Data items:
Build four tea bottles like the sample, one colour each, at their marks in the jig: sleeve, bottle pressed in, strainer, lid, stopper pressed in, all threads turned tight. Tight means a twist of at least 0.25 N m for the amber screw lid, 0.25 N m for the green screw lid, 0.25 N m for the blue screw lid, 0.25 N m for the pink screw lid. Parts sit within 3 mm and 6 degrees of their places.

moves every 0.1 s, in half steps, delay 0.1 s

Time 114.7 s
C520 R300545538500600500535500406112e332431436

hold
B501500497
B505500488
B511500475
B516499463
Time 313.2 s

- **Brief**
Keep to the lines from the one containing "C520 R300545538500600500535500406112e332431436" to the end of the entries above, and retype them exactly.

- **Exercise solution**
C520 R300545538500600500535500406112e332431436

hold
B501500497
B505500488
B511500475
B516499463
Time 313.2 s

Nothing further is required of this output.